Roma draws heavily from Cuarón’s upbringing in 1970s Mexico City, focusing on a young housemaid and nanny played by first-time actress Yalitza Aparicio. Cleo is warm and loving, working in the house of a wealthy family whose parents’ marriage is on the rocks. She’s part of the household but not quite part of the family—a beloved figure to the children, but regularly reminded of her place by their mother, Sofia (Marina de Tavira). It’s the kind of viewpoint one rarely sees from a male filmmaker: a subtle and intimate exploration of women’s everyday lives, told with a thoughtful eye for race and class dynamics.
We typically use the word “immersive” to describe big movies with plenty of special effects—which, in fact, covers much of Cuarón’s recent work. Gravity is about as far as you can get from an autobiographical drama, but echoes of Children of Men appear in Roma. Cuarón’s 2006 dystopian thriller is famed for its long single-shot sequences, including an extensive scene following Clive Owen through a chaotic street battle. Roma may be a $15 million indie film, but it has that same sense of immersion. The camera weaves through bustling urban scenes and family parties and hovers unobtrusively in Cleo’s home with virtually no close-ups. There’s no musical score at all, leaving viewers to focus their attention on the background sounds of the house and the street outside, which build to a tumult during crowd scenes.

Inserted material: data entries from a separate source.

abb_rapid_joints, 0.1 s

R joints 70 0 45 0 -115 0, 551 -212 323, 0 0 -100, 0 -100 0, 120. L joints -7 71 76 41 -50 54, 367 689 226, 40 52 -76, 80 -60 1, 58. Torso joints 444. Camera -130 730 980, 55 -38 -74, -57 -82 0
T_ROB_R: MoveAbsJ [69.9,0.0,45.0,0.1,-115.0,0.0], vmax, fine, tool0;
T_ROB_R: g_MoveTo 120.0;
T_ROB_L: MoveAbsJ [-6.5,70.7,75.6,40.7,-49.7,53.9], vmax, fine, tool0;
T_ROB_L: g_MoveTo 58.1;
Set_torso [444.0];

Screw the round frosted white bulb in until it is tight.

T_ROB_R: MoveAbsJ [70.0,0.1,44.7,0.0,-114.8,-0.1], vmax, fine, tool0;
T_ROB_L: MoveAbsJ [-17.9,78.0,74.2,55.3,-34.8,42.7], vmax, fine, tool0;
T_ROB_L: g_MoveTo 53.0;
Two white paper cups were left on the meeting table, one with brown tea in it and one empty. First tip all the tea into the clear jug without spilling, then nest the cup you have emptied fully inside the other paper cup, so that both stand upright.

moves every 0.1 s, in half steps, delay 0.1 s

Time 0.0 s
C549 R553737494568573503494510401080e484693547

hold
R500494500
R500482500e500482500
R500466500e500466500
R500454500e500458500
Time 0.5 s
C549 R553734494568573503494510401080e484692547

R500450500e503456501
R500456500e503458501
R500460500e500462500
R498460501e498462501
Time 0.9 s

The setting feels so real that it’s almost like entering a memory, and I was astounded to learn that many of the key locations were built from scratch. Cuarón recreated a version of his childhood home, sourcing vintage furniture and describing the smell of each room to set designer Eugenio Caballero (Pan’s Labyrinth). More impressively, they rebuilt an entire street for some of the outdoor crowd scenes, creating an environment with documentary-level realism.

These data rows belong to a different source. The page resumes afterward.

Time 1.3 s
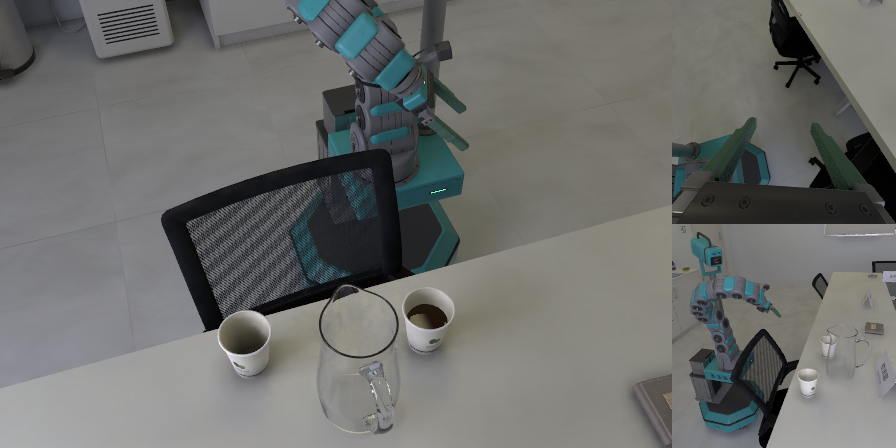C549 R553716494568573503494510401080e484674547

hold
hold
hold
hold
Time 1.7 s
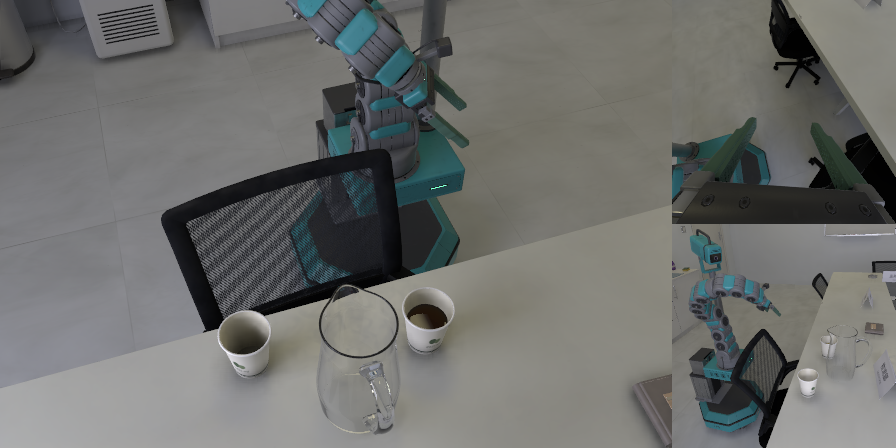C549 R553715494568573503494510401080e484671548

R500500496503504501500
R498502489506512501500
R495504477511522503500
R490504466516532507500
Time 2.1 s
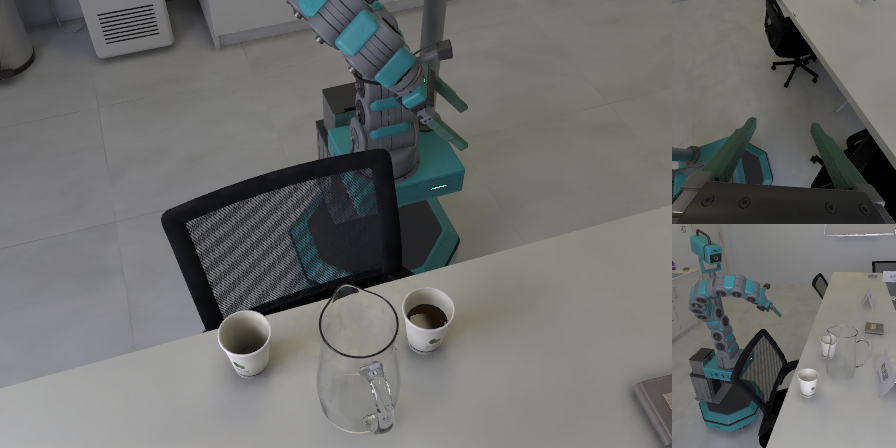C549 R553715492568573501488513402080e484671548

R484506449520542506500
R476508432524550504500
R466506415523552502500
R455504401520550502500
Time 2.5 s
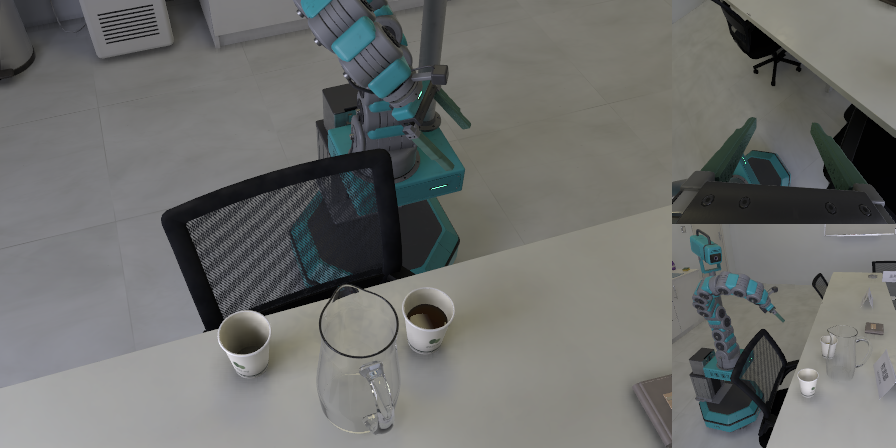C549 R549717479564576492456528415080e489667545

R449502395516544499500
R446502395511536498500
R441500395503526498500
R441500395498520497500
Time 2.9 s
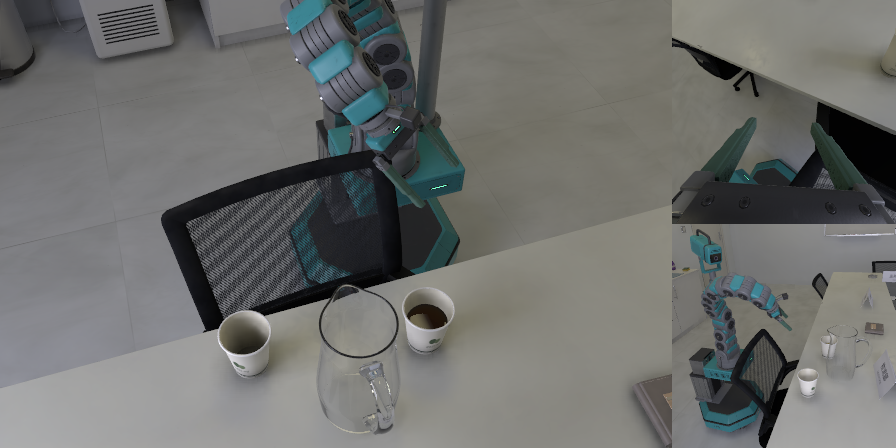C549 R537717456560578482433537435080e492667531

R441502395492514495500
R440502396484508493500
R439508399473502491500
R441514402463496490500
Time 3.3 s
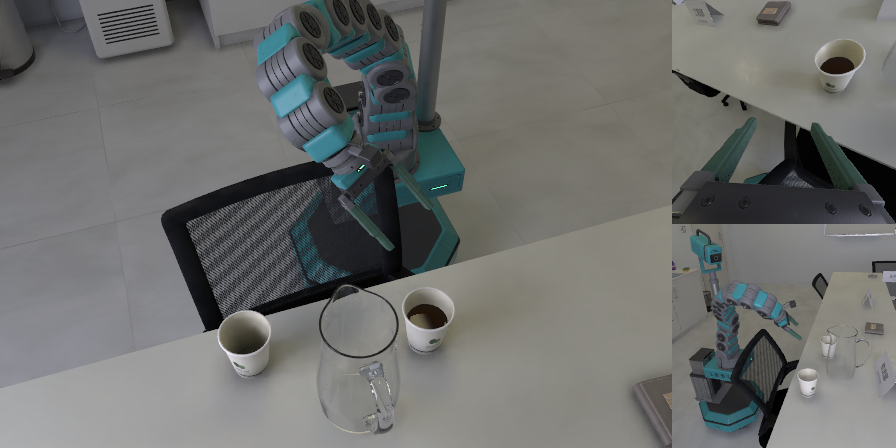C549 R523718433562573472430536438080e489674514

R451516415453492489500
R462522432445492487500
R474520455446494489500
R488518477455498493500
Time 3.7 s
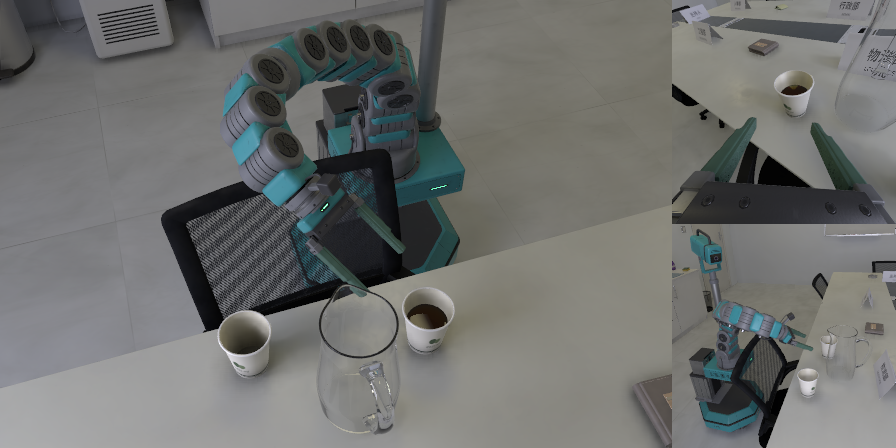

Of course, this is all iceberg work, hiding beneath the surface of a decidedly un-flashy film. Roma unfolds in your brain over a matter of days, as details begin to percolate through the initial reaction to a beautiful, funny, emotionally intense experience. Viewers don’t need to know the technical labor behind the end result, but ultimately it makes the film even more fascinating. Cuarón went to tremendous lengths to deliver a feeling of authenticity, rejecting soft-focus nostalgia in favor of meticulous detail—all for a memory that is not actually his own. The setting draws from his childhood, but viewers see everything from Cleo’s young adult perspective, showcasing an immense work of empathy for Cuarón’s real-life nanny, Libo.
Cuarón invites viewers into his world, reexamining his childhood with the wisdom (and political insight) of middle age. The characters’ cultural backgrounds shape their lives, as Cuarón acknowledges the sheltered nature of his own white, wealthy upbringing. As a rural Mixtec girl who moved to the city to work as a maid, Cleo has a much different experience. And since this all takes place in 1971, viewers witness the build-up to the Corpus Christi Massacre of student activists, a backdrop of political upheaval that the main characters barely notice until it invades their everyday lives.
Like Ava DuVernay’s documentary 13th, Netflix will bring Roma to a much wider audience than a typical arthouse release. But if you have the opportunity, it’s best viewed in a theater. Roma deserves to be seen on a big screen, in a dark room, with a switched-off cellphone. Netflix, belatedly, seems to understand. Reacting to glowing film festival reviews, the streaming giant decided to give Roma a theatrical release, with screenings beginning before it arrives online.
In other words, Netflix realized Roma has staying power, and it wisely invested beyond the usual method of leaving new releases to sink or swim in the vagaries of the algorithm. It’s undoubtedly one of the greatest movies of 2018, destined to live on as a highlight of Cuarón’s career.
Roma arrives on Netflix and general release on Dec. 14, with screenings in select theaters from Nov. 21.